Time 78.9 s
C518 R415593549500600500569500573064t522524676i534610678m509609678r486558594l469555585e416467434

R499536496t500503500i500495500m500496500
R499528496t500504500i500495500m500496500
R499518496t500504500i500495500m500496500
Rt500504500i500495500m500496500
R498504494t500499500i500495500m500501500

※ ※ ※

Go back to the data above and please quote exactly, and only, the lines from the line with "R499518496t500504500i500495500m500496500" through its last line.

R499518496t500504500i500495500m500496500
Rt500504500i500495500m500496500
R498504494t500499500i500495500m500501500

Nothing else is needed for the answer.